The CRS cites several cases where the production of business records was at issue, and Flynn’s attorneys named a more-recent Supreme Court decision in their letter to Senate investigators, United States v. Hubbell.  In an 8-1 decision, Justice John Paul Stevens in his majority decision tackled one of two questions related to Webster Hubbell’s involvement in the Whitewater controversy: Whether the Fifth Amendment privilege protects a witness from being compelled to disclose the existence of incriminating documents that the government is unable to describe with reasonable particularity.

“It was unquestionably necessary for respondent to make extensive use of the contents of his own mind in identifying the hundreds of documents responsive to the requests in the subpoena,” Stevens said back in 2000. “The assembly of those documents was like telling an inquisitor the combination to a wall safe, not like being forced to surrender the key to a strongbox.”

“In sum, we have no doubt that the constitutional privilege against self-incrimination protects the target of a grand jury investigation from being compelled to answer questions designed to elicit information about the existence of sources of potentially incriminating evidence. That constitutional privilege has the same application to the testimonial aspect of a response to a subpoena seeking discovery of those sources,” Stevens concluded.

For now, the Senate is awaiting comment from Flynn’s attorneys. But in past cases where the Senate has sought contempt charges, the process has been slow and not always successful.

In one scenario, Flynn also could be charged under a criminal contempt statute, which would send the matter to the executive branch for criminal prosecution. That would put the ball in the court of Attorney General Jeff Sessions to consider contempt of Congress charges. The Senate also can rely on the judicial branch to enforce a congressional subpoena under a civil judgment from a federal court. If Flynn didn’t comply, he could face contempt of court charges and not contempt of Congress charges.

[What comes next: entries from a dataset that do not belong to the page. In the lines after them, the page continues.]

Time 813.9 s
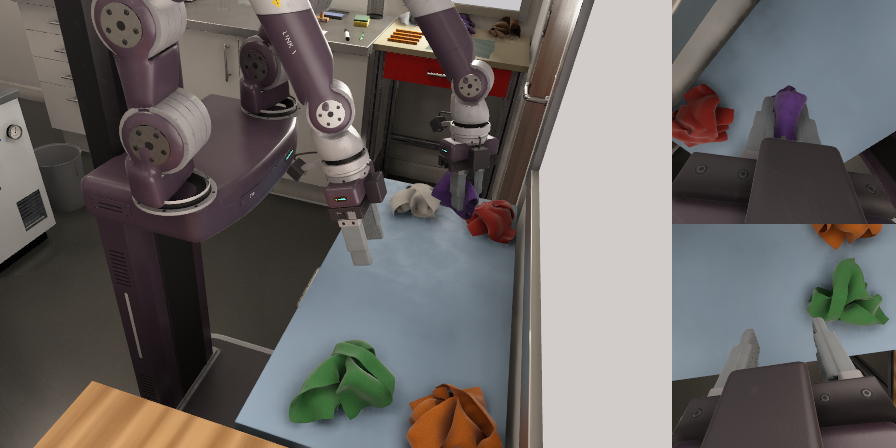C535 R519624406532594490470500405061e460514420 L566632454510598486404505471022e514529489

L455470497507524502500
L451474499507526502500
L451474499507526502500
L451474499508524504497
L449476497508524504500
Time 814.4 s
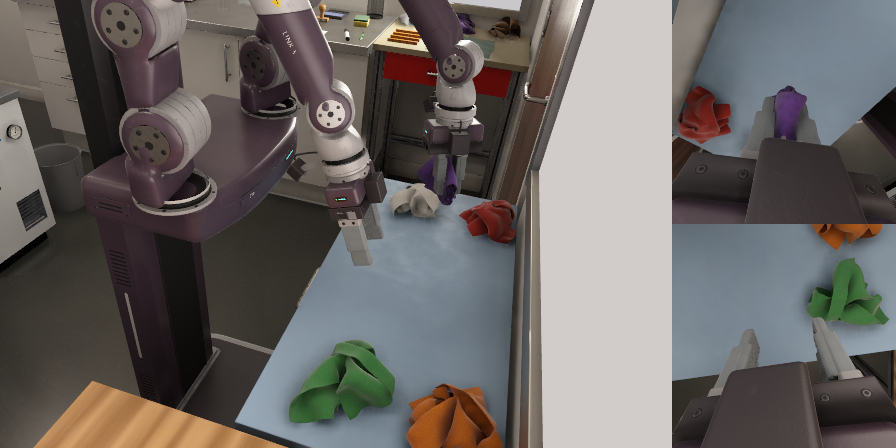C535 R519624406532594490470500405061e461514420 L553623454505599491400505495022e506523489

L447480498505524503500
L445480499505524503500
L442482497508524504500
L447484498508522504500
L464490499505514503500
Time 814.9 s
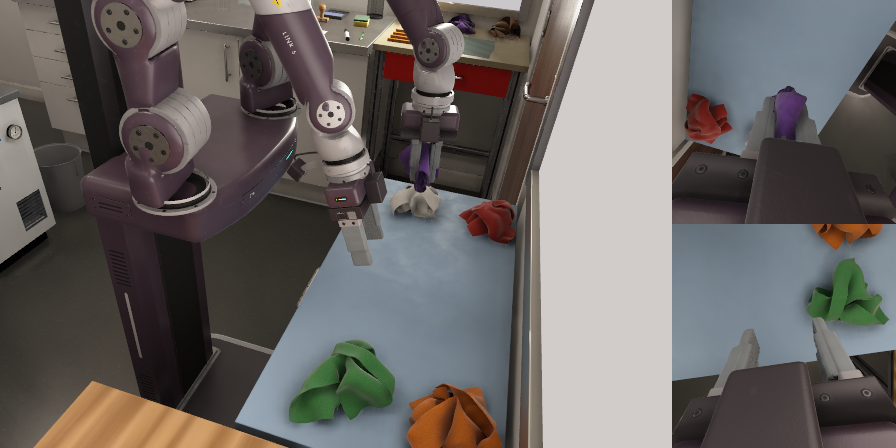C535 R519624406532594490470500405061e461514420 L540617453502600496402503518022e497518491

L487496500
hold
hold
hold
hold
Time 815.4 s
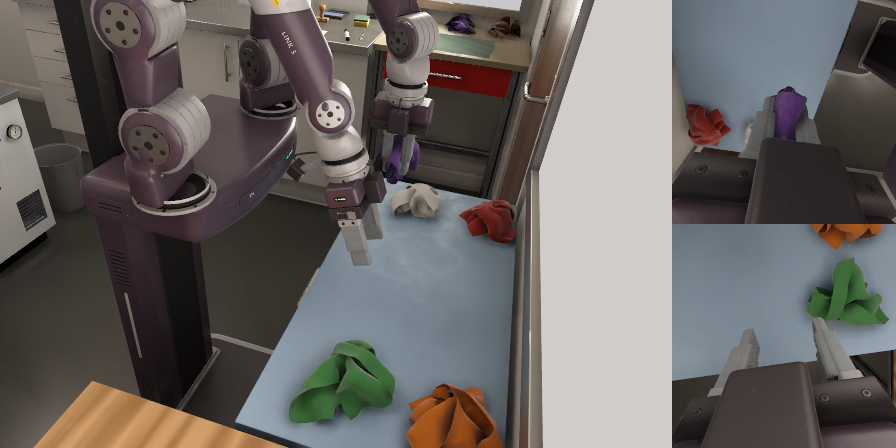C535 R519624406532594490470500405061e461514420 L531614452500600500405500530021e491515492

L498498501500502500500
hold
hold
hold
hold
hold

As for Flynn or anyone facing jail time if found in contempt of Congress, the last person to receive a prison sentence in a related case was Rita Lavelle in 1983. The former EPA official won her contempt case in court, but she was found guilty on a perjury charge and served a short sentence.

According to CRS, at least six people have faced contempt charges made by the Senate in civil court since 1979, but the Senate hasn't used that power in the case of an executive branch official who refused to comply with a subpoena.

Scott Bomboy is the editor in chief of the National Constitution Center.